Los ojos eran destellantes globos negros, y la piel, pálida y cerúlea, como si se la hubieran untado con sebo. Tenía bultos blancos irregulares en el cráneo y los antebrazos; parecía que bajo la piel le crecieran tumores que intentaran abrirse paso fuera de ella, y no olía como un orco, sino que desprendía un hedor agrio y empalagoso, como leche de una semana. Llevaba puesta la extraña armadura de araña que los enanos les habían visto forjar a los orcos de las minas; negra, lustrosa y recargada de rebordes y púas.
Un collar dorado de curiosa forma se enroscaba, bien ajustado, en torno al grueso cuello desnudo de color verde pálido, y de él pendía una gema negra facetada que destellaba como un tercer ojo. Una mano grande como una calabaza descomunal aferraba una hacha de guerra de extraña forma, más grande que cualquier arma de orco, pero hecha casi con la habilidad de un enano. Lo más inquietante de todo, no obstante, era que, a pesar de la apariencia guerrera, la cara de salvajes colmillos se veía floja e inexpresiva como la de un sonámbulo.

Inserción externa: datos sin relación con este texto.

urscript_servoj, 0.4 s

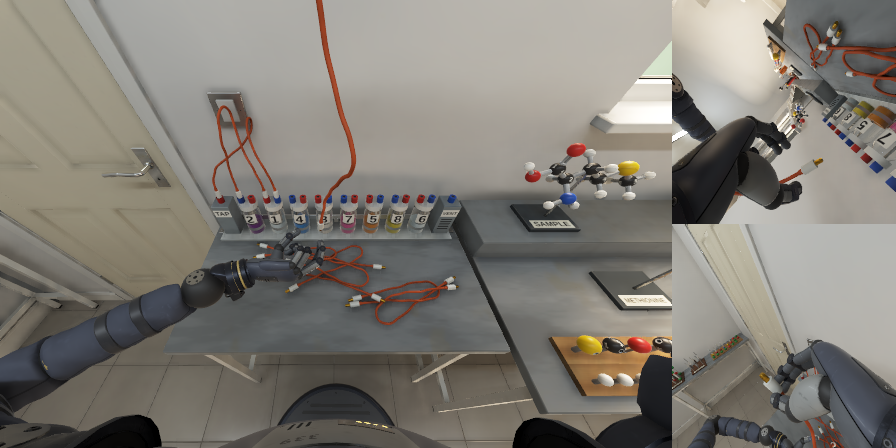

Los enanos se quedaron mirando fijamente a la grotesca aparición, que continuó corredor abajo, y arrugaron la nariz ante el espantoso olor.
—¿Qué demonios es eso? —susurró Ragar.
—Es el jefe, o yo soy un halfling —replicó Arn.
—Pero ¿qué le ha sucedido? —preguntó Karl—. Parecía… Olía… a enfermo.
—Una prueba más de que sucede algo raro —replicó Hamnir en voz muy baja—. Las trampas nuevas en el hangar de Birrisson, la actividad de las minas, el hecho de que tejan, la manera de hablar tan impropia de los orcos, esa extraña armadura con rebordes: nada de eso es propio de los pieles verdes.
Gotrek asintió con la cabeza mientras miraba el hacha. Las runas de la hoja volvían a relumbrar.
—Ya lo creo que sucede algo raro. —Con el ceño fruncido, miró al enorme orco que desaparecía en las profundidades de la fortaleza, y luego se encogió de hombros—. Vamos.
Hamnir asintió. El corredor estaba despejado en dirección a la puerta de la fortaleza.
—Bien —dijo—. Saetas en las ballestas, y a la carrera. No les deis tiempo a reaccionar. Vamos.